古畑 VS イチロウ
「キビシイ!!」とかいってももう誰もわからないかもしれないが、イチロウが古畑に出演した回をみた。イチロウの演技は野球のプレイと同様自然体の堂に入ったものだったが、三谷幸喜の脚本はいまひとつだったなと思う。殺人の動機が弱いし、謎解きもほとんどない。その前の石坂浩二と藤原竜也の回がすばらしかったものだからなおさらそう感じる。三谷幸喜はシチュエーションコメディーのように多少の穴が許されるものをたくみな概算法でまとめあげることには長けているのだけど、ミステリーのように寸分の狂いもなくはめこむ計算力は資質として持っていないのだと思う。まだ松嶋菜々子の最終話はみてないが、はたしてどうだろうか。
それよりぼくが評価したいのは年末にNHKで放映されていた伊東四朗主演「名探偵 赤富士鷹」だ。アガサ・クリスティー作品の翻案なので、ミステリーの部分のすばらしさはクリスティーに帰せられるべきだけど、見事に舞台を昭和初期の日本に置き換えた手際と、魅力的な人物の造型がよかった。イチロウもいいけどシロウもいい。「つん、つくつくつくつん」。
いえるうちにいうこと
Wars teach us not to love our enemies, but to hate our allies.
W. L. George
「戦争は、敵を愛することでなく、味方を憎むことを教えてくれる」。
確かに戦闘での死者より餓死や病死が多かった60年前のあの戦争ではそうだよな、とうなずいたりしながらも、自分の信念そっちのけで何事も面倒なことから逃げてしまうぼくは、召集令状がくるような状況だったら、逃げる勇気もなく、いやいや出征してしまったような気がする。戦争から逃げ出すことの方がよほど勇気のいることなのだ。それで、躊躇しながらも「敵」を何人か殺したりして、運良く生還できたときには、「戦争には正しい戦争と間違った戦争がある」なんてほざくようになり、反戦運動をする人を意気地無しとののしるようになったのかも知れない。
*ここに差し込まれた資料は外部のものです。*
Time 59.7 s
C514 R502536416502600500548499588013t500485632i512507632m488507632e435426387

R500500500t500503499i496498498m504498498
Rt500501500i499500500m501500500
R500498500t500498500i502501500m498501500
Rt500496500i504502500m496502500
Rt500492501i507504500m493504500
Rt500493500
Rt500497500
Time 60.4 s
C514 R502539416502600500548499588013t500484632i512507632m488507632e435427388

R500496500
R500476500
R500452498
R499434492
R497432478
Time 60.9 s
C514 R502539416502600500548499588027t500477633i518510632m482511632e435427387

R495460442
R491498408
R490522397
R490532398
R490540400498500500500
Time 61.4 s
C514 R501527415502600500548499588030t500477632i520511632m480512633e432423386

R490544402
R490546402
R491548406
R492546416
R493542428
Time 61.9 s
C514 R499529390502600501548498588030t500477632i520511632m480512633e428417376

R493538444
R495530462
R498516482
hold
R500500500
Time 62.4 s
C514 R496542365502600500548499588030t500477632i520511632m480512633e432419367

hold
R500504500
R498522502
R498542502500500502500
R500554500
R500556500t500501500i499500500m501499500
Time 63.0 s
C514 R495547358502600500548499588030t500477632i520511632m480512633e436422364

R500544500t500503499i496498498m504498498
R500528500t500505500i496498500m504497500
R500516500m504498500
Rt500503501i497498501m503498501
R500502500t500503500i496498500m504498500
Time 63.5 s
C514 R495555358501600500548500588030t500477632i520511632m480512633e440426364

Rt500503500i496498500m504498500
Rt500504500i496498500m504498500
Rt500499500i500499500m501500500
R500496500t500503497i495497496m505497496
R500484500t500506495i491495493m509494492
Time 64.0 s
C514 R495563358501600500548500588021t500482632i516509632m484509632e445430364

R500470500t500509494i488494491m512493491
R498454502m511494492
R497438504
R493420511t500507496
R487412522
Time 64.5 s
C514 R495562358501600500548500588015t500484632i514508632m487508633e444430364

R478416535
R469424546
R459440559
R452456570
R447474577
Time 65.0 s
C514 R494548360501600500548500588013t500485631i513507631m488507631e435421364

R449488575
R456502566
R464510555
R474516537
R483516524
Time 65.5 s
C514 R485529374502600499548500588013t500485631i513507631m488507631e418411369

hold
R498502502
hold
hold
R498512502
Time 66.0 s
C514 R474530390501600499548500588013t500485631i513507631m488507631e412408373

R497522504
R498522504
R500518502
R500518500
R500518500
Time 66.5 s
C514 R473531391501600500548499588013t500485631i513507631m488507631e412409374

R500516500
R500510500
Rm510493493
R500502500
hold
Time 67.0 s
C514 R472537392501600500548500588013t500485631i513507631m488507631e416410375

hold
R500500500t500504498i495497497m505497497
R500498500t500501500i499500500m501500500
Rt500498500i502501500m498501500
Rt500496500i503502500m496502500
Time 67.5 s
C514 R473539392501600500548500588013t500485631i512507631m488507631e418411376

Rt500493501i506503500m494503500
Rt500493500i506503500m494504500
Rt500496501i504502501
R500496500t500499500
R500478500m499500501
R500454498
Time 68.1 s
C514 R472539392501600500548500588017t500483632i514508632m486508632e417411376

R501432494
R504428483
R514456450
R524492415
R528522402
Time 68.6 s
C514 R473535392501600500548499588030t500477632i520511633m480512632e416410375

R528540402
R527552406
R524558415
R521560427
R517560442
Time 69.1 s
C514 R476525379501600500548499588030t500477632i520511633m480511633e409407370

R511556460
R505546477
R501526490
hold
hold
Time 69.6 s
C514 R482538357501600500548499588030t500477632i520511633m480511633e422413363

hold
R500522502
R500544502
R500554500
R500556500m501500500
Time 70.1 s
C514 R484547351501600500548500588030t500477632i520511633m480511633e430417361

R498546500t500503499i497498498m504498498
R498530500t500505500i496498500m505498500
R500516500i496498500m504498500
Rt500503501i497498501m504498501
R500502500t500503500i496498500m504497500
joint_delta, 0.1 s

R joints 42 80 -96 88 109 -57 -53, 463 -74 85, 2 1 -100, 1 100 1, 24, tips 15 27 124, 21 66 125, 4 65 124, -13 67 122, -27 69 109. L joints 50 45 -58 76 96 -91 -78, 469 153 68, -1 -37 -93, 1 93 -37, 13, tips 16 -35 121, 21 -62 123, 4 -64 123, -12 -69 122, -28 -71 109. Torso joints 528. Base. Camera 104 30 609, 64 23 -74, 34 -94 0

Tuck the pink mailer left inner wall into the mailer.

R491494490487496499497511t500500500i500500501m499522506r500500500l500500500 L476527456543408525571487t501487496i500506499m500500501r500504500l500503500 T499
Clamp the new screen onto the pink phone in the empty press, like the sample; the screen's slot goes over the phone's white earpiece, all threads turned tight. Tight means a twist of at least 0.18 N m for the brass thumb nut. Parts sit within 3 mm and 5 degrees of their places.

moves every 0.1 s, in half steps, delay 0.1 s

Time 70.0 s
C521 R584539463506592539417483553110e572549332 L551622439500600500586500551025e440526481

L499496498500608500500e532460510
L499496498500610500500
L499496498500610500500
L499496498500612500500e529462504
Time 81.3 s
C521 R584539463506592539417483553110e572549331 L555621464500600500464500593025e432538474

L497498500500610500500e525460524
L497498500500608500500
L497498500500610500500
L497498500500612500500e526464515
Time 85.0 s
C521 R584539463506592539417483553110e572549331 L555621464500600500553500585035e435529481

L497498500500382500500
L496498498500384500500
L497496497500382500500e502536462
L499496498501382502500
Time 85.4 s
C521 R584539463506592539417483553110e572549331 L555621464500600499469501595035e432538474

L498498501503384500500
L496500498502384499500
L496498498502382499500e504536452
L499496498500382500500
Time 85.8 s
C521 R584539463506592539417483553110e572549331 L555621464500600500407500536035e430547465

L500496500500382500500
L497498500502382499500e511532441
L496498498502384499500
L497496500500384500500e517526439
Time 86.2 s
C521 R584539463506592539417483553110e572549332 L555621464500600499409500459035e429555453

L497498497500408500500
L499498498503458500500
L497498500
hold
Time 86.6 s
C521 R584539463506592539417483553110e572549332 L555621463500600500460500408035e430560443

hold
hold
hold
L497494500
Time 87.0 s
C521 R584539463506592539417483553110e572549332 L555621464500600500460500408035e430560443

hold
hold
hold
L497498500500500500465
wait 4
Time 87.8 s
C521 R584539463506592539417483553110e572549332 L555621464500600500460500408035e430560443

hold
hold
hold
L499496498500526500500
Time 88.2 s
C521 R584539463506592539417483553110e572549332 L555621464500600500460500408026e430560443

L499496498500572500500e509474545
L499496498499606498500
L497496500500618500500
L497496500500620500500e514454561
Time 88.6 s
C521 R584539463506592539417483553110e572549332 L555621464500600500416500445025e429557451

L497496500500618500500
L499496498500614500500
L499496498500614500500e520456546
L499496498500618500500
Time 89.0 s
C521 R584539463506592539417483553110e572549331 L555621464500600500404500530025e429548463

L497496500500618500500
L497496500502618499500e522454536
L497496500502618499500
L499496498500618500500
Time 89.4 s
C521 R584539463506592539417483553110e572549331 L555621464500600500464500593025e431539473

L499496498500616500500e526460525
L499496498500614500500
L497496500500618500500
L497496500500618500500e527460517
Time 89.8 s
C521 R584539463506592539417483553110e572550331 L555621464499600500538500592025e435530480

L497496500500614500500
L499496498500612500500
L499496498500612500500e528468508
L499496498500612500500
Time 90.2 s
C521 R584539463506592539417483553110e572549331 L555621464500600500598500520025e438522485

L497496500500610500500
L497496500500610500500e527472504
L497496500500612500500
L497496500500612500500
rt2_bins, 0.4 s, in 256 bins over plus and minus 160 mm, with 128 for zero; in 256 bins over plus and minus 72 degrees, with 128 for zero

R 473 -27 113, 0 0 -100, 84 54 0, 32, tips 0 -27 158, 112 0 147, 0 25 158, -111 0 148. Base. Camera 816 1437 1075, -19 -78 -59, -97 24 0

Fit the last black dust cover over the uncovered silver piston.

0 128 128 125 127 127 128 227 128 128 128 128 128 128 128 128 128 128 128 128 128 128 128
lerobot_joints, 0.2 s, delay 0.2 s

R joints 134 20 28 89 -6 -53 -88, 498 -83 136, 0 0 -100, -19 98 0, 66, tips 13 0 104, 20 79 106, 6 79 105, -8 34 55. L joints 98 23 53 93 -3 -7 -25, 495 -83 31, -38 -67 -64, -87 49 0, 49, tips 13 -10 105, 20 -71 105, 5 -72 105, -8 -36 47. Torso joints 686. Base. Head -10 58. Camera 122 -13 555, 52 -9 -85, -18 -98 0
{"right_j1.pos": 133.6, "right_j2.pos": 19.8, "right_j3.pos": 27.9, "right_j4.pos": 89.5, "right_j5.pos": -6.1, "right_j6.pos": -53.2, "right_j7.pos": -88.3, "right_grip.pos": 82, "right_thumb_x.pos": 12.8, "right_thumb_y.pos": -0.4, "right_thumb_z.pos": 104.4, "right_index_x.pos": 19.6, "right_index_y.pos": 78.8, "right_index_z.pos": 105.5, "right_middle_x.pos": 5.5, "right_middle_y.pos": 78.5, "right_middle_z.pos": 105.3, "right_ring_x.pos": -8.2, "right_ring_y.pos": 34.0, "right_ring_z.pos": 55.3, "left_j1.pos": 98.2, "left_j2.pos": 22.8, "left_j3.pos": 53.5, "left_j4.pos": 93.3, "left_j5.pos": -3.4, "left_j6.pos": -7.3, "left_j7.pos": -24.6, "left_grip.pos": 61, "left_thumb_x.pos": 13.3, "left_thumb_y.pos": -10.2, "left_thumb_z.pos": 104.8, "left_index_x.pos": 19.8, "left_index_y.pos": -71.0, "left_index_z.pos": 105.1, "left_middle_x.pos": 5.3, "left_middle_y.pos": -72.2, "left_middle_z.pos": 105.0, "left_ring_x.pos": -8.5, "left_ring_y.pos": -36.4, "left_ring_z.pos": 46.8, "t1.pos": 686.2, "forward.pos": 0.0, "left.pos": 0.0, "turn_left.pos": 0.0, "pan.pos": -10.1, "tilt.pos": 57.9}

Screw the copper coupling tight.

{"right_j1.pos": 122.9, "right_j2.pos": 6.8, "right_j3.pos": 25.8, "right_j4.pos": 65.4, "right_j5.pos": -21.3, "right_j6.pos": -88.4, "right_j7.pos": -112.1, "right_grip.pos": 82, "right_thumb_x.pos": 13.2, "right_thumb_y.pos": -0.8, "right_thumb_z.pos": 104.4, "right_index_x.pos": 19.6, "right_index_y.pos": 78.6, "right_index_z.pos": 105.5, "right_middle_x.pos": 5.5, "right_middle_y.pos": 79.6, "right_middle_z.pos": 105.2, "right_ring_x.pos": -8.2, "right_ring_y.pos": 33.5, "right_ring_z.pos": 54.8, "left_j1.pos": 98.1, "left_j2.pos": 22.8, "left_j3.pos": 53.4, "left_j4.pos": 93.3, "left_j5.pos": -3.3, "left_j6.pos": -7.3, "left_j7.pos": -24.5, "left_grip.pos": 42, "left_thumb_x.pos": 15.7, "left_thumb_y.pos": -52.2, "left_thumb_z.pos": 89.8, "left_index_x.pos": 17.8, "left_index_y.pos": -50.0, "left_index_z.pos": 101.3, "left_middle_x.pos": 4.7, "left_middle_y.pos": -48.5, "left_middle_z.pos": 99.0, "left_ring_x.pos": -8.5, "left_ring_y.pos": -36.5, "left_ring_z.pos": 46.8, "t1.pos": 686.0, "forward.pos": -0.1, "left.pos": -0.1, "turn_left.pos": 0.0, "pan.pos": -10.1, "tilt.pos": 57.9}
ぼくにかぎらず実は多くの人がそうなのではないだろうか。60年前のあの戦争でもおそらくは戦争の大義に疑問をもちつつ出征した人が少なからずいただろう。勇気をもって戦場から逃げ出すことのできるのはごく一部の人間だ。そういう勇気に期待しても戦争をなくすことはできない。だから、勇気がなくてもいえるうちにいっておかなくてはいけないのだ。「戦争なんてまっぴらごめんだ」と。